Acne, bloating, nausea, vomiting and headaches are also possible side effects, but not everyone experiences them.

Since men are limited on their birth control options with only non-hormonal methods such as condoms, there are no serious side effects, however, it is important to be aware of any latex allergies.

Q: Does female birth control, like the pill, increase your risk for uterine or ovarian cancer?

A: No. In fact, the pill has been shown to be protective against developing certain types of cancer. In the normal female cycle, you ovulate every month and make an egg. When the egg comes out of the ovary, it pops out and breaks the outside layer of the ovary, and it causes a little damage.

As we’ve delayed childbearing until later in life, we ovulate more times before going through menopause. That constant pop of the egg through the ovary causes damage and increases your risk of ovarian cancer. That’s why women who’ve never had babies are at a higher risk of ovarian cancer, because they never stopped ovulating.

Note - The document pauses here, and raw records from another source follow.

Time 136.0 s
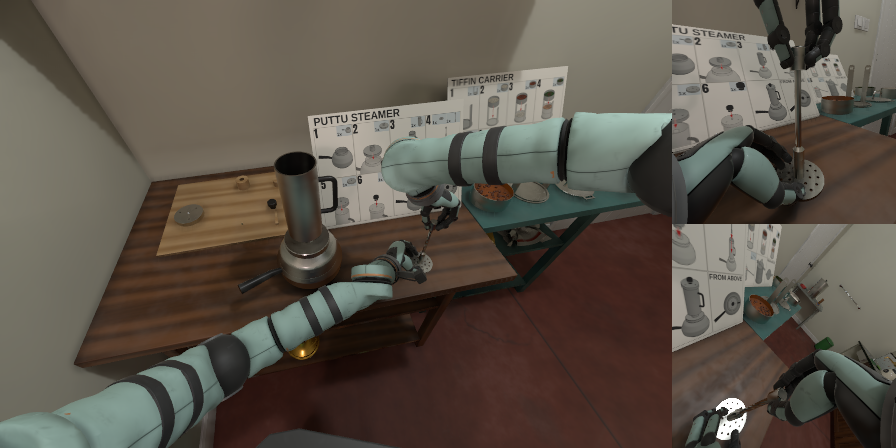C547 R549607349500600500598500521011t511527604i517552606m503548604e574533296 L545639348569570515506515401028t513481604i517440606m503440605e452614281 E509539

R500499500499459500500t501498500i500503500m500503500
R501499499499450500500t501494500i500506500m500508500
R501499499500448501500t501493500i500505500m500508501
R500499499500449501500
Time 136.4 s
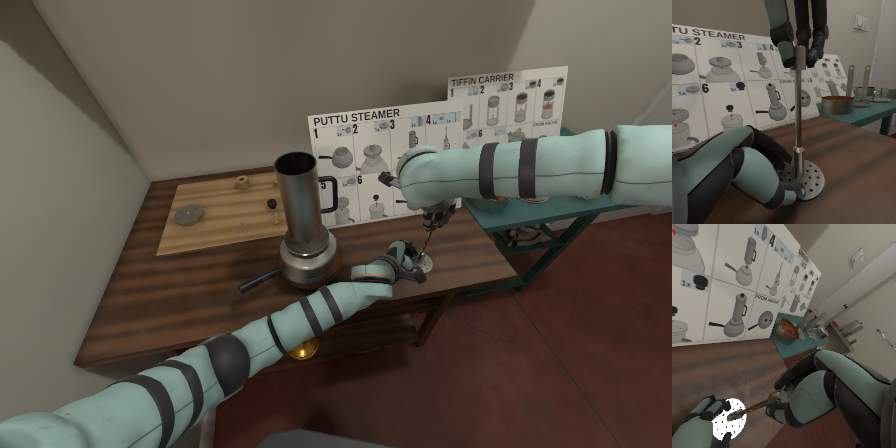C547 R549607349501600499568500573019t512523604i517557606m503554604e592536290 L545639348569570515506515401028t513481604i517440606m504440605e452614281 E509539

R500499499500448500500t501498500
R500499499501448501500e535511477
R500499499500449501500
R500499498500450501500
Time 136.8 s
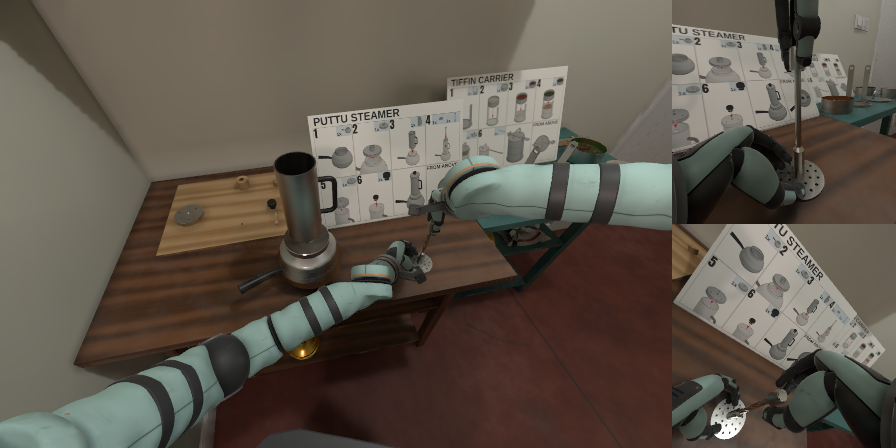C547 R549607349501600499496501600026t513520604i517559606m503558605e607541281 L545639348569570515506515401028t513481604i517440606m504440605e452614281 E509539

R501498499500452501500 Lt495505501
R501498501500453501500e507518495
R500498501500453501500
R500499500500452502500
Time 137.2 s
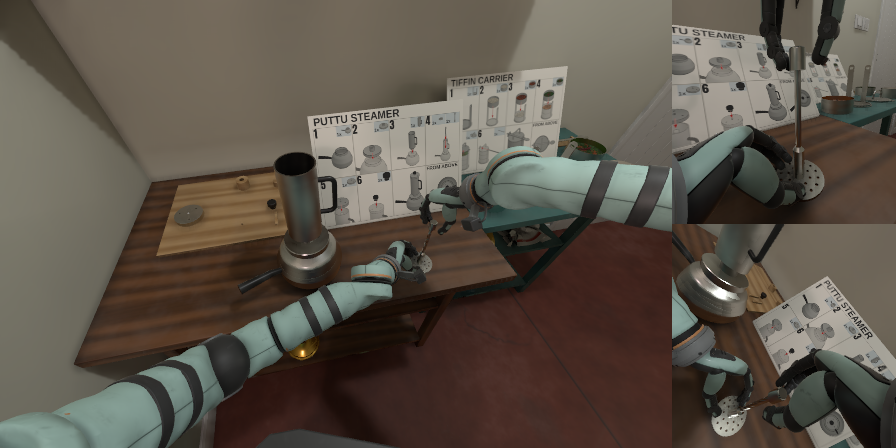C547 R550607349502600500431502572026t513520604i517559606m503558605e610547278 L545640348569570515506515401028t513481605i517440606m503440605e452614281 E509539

But the pill has been shown to decrease the risk of ovarian cancer because it inhibits that over and over ovulation during a woman’s reproductive years.

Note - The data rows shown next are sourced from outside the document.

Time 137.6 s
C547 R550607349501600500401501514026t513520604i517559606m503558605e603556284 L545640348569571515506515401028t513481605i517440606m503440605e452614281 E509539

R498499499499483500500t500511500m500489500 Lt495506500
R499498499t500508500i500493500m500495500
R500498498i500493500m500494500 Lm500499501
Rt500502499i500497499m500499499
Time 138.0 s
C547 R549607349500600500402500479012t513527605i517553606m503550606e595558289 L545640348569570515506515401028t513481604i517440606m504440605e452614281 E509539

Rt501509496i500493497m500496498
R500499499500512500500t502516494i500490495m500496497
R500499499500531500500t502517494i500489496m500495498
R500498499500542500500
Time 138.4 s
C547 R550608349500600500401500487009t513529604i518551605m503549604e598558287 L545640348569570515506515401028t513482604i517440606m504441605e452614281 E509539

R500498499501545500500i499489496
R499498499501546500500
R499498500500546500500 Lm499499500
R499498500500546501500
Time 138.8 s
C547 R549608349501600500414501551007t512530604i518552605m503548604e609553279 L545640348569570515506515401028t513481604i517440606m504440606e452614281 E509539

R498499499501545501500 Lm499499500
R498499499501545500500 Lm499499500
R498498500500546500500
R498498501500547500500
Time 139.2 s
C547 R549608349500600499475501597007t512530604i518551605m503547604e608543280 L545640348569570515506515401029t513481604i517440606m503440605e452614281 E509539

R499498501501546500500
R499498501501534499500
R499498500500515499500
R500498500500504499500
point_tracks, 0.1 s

Q: Does female birth control increase my risk of breast cancer?

A: There’s a lot of data with mixed results. Currently, data shows that estrogen-containing birth control neither increases nor decreases your risk of breast cancer.  

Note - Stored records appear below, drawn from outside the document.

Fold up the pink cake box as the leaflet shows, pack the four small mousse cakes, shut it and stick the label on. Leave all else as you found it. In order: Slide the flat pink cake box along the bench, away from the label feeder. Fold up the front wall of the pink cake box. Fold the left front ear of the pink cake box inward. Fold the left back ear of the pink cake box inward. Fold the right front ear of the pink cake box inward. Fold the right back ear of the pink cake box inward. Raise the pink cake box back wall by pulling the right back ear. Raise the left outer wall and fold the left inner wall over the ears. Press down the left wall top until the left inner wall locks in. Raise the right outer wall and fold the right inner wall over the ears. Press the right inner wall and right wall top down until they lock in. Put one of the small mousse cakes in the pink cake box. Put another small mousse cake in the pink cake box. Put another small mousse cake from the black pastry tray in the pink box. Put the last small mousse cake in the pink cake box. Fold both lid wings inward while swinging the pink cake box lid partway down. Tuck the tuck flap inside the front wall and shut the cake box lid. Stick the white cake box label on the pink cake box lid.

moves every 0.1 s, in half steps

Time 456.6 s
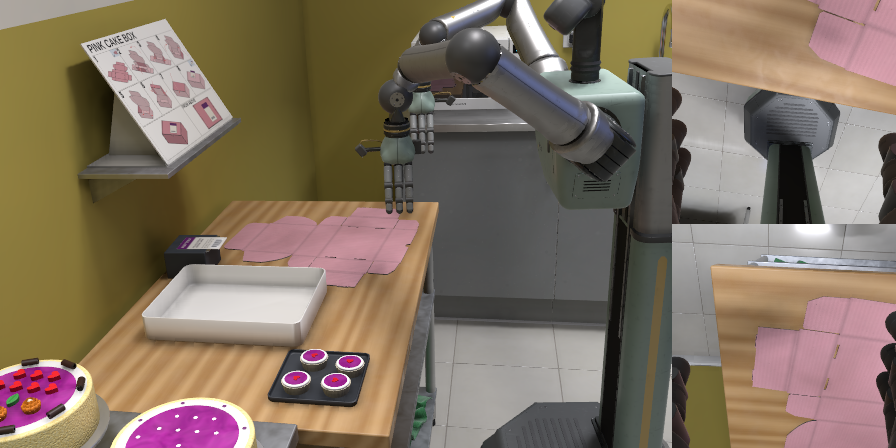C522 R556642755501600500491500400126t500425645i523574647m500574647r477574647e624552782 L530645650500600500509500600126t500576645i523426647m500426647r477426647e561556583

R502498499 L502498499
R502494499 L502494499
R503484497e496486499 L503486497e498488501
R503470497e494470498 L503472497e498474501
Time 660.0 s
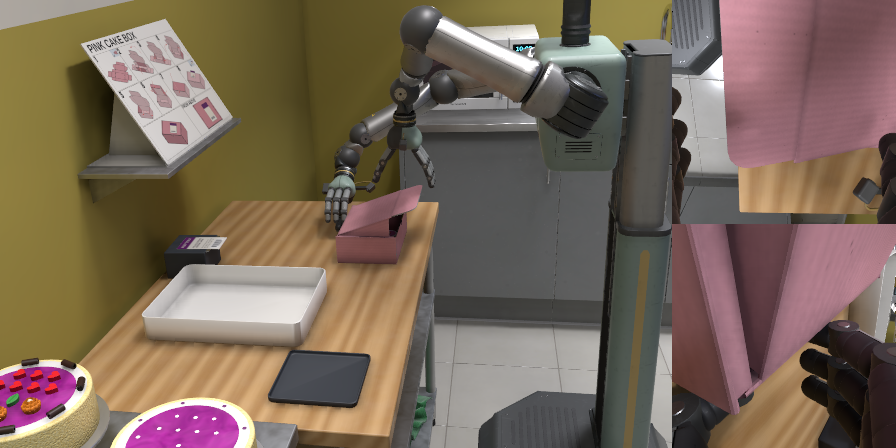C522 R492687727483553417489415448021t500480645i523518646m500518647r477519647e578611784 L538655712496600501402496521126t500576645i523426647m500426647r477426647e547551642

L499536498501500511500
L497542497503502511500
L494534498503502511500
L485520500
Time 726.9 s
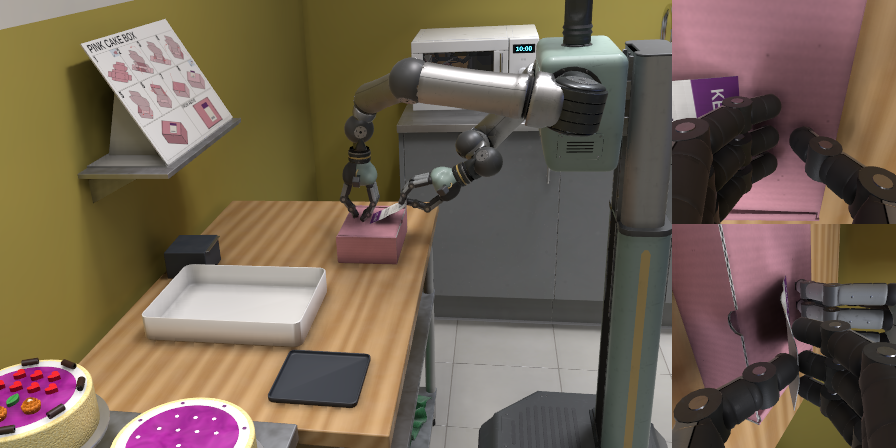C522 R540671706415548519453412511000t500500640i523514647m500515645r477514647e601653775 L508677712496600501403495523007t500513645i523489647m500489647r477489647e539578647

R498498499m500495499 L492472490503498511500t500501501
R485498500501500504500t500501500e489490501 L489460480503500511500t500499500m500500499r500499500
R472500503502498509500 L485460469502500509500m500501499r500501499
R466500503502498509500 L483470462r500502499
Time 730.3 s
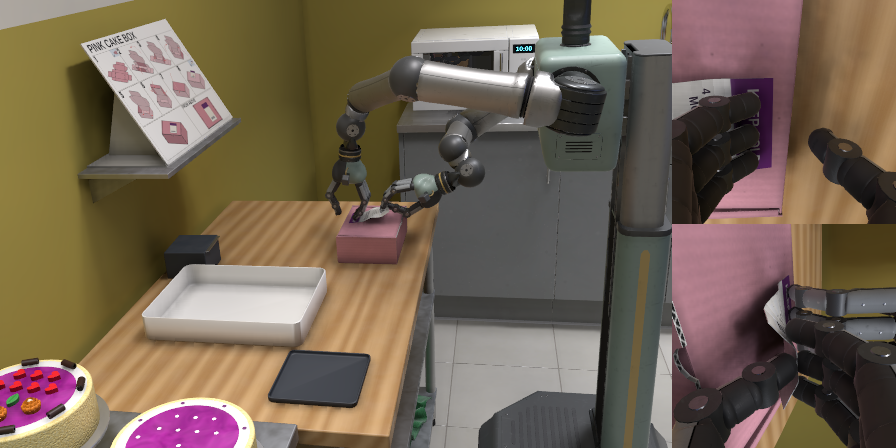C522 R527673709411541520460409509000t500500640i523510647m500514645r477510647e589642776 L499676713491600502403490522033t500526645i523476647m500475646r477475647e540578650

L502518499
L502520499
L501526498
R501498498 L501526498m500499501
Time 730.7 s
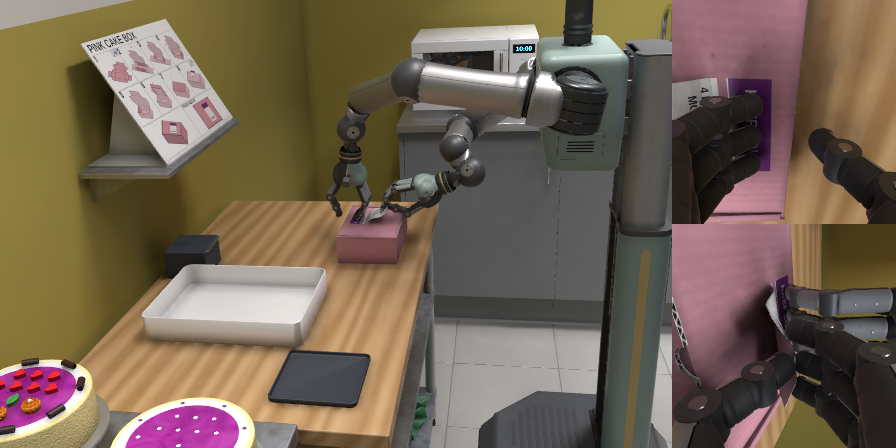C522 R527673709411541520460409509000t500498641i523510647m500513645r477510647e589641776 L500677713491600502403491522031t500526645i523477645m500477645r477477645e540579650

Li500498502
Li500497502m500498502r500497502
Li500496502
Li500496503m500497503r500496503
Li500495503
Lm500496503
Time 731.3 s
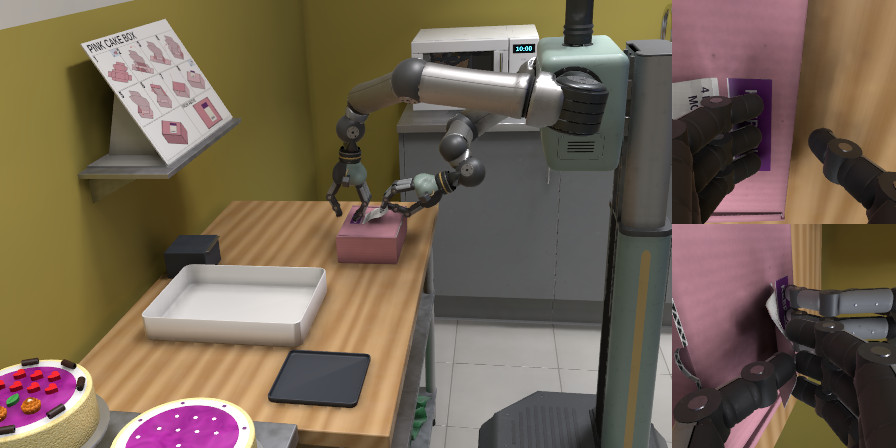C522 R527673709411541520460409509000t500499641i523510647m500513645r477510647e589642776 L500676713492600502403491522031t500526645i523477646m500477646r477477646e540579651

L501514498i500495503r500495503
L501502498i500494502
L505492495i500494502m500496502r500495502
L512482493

And when you’re talking about risks associated with estrogen-containing methods of birth control, we are discussing not only the pill, that also includes the patch and the ring. The pill, patch and the ring are all hormonal birth control methods that inhibit ovulation, thicken cervical mucus and thin the endometrial lining.

Q: How can I get birth control if I don’t have a primary care provider?

A: Did you know that OB/GYNs (obstetricians/gynecologists) can be considered primary care doctors, too? Often, we are the only doctor taking care of a woman in her reproductive years and most insurances let you see an OB/GYN without a referral.

Q: How do I pay for birth control?

A: Most insurances cover birth control and make it very affordable. If you don’t have insurance, the state of Texas has multiple grant programs to help with that:

All of these funding options are available for uninsured or underinsured people. Also at University Health, we can help you see if you qualify for any of the grant programs.

Q: How else can birth control be used besides reducing the risk for pregnancy?

A: Birth control is not just used to prevent pregnancy. Hormonal and non-hormonal birth control can decrease heavy menstrual bleeding and painful periods. It can also help with acne and signs of PCOS (polycystic ovarian syndrome).

Q: Do any of the birth control methods prevent me from getting a sexually transmitted infection (STI)?

A: No, however, using a dual method of contraception is highly recommend for STI and pregnancy reduction – this means using both a condom and a hormonal or non-hormonal birth control method. Condoms, used consistently and correctly with every act of vaginal or anal sex, can reduce the risk of many STDs, especially HIV.